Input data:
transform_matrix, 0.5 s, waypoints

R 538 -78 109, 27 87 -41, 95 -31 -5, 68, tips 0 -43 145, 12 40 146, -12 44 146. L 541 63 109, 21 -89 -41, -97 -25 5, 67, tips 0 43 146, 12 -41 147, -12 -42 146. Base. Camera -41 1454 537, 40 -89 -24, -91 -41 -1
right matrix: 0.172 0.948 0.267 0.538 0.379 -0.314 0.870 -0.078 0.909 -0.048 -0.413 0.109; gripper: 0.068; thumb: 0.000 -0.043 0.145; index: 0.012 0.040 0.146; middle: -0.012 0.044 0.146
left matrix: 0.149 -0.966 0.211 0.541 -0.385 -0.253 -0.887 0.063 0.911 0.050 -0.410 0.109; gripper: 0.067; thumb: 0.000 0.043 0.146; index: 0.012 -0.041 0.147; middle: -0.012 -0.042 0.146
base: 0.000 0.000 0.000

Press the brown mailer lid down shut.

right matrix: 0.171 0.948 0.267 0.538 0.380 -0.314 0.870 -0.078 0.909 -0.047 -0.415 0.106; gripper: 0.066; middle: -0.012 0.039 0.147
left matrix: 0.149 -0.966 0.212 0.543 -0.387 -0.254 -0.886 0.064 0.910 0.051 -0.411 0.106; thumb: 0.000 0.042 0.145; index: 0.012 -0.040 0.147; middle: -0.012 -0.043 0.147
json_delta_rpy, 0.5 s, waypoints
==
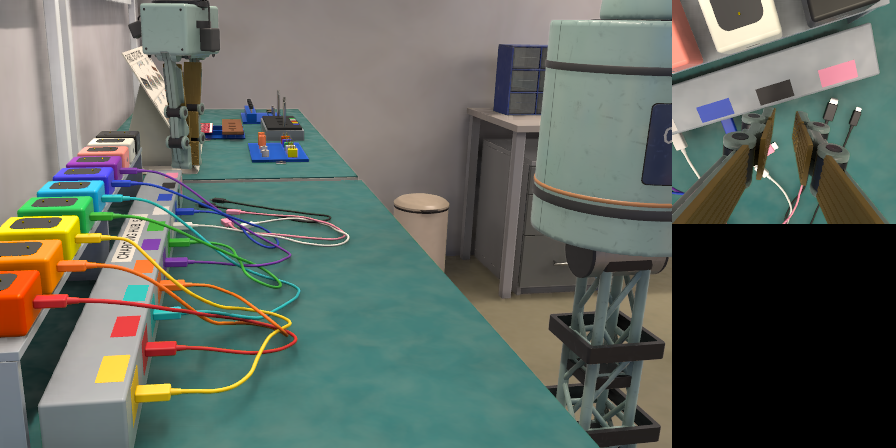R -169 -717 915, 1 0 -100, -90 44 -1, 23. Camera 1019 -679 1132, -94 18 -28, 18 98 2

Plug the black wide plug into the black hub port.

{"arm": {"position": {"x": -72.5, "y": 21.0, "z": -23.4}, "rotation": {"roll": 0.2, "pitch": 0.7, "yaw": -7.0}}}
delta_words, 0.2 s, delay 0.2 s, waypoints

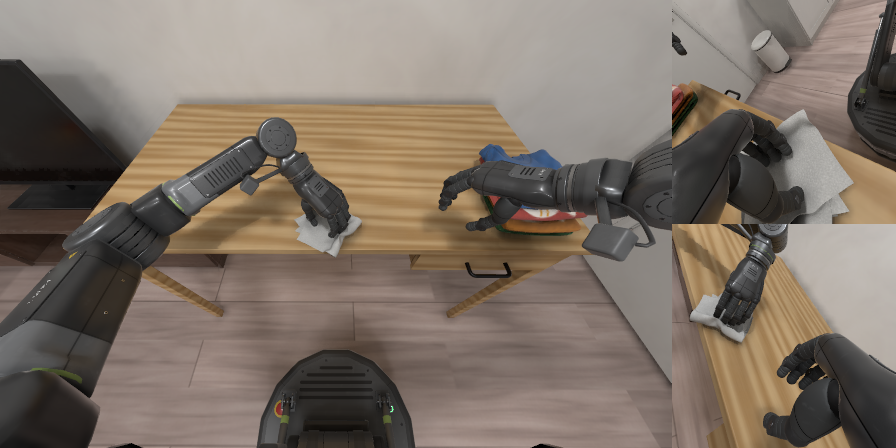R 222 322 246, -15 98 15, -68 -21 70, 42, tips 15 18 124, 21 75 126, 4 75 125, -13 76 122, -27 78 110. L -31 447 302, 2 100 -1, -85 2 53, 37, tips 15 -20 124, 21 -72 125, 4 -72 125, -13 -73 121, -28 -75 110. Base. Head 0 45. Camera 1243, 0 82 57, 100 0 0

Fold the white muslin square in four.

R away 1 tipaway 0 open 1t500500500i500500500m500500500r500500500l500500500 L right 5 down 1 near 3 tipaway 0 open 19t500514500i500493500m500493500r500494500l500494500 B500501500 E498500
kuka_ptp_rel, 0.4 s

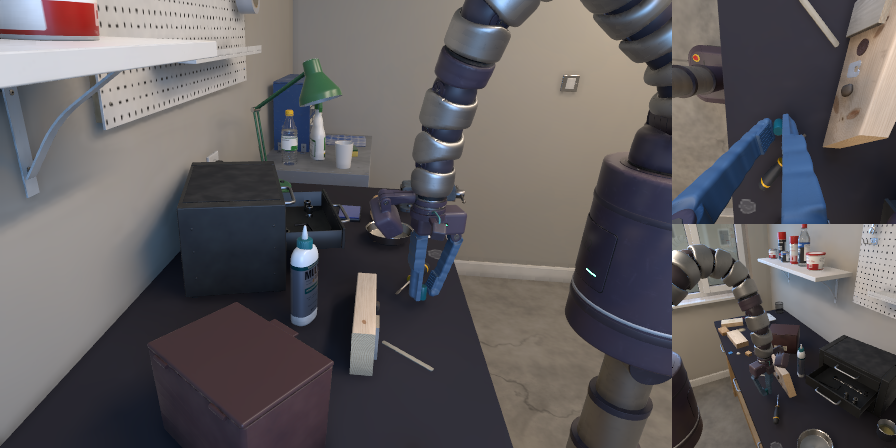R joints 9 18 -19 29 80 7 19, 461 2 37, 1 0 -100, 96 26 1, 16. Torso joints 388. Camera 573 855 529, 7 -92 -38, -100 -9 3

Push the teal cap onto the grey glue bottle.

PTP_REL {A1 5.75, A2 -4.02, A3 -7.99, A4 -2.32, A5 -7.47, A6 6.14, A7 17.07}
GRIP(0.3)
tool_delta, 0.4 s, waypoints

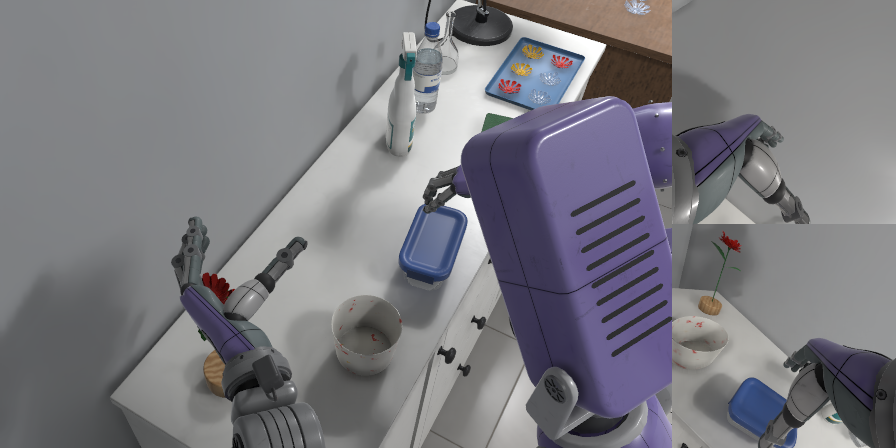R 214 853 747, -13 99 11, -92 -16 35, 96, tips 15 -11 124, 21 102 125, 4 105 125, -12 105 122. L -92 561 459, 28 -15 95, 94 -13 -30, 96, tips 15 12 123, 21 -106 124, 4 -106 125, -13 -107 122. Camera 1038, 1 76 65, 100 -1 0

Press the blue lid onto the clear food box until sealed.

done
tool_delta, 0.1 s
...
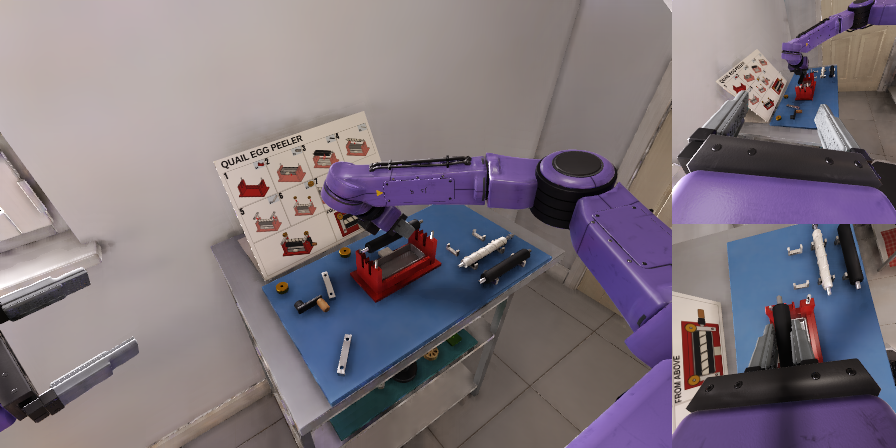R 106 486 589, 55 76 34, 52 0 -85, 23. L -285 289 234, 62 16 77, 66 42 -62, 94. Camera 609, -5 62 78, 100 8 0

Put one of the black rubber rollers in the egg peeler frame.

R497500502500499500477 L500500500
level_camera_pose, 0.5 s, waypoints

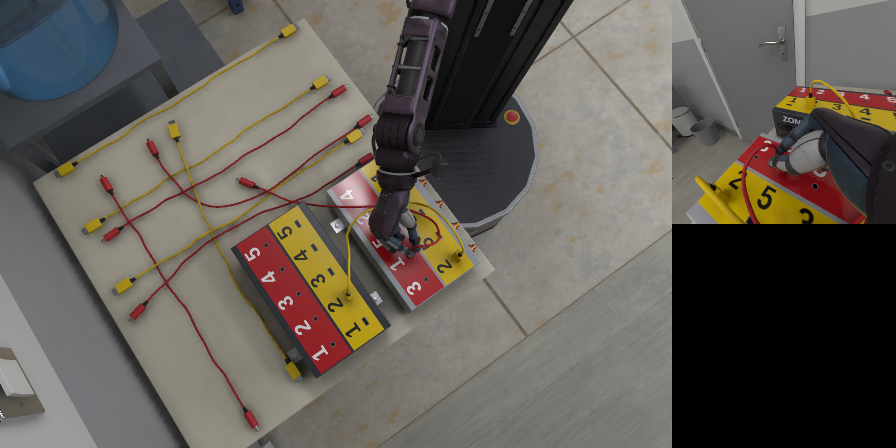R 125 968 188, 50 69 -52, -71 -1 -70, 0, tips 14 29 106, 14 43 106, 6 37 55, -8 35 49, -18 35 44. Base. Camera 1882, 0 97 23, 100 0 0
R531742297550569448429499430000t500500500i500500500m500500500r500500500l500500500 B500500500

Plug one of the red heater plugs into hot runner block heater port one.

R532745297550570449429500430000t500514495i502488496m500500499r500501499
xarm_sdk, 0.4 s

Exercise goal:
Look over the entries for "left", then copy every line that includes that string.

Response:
left matrix: 0.149 -0.966 0.211 0.541 -0.385 -0.253 -0.887 0.063 0.911 0.050 -0.410 0.109; gripper: 0.067; thumb: 0.000 0.043 0.146; index: 0.012 -0.041 0.147; middle: -0.012 -0.042 0.146
left matrix: 0.149 -0.966 0.212 0.543 -0.387 -0.254 -0.886 0.064 0.910 0.051 -0.411 0.106; thumb: 0.000 0.042 0.145; index: 0.012 -0.040 0.147; middle: -0.012 -0.043 0.147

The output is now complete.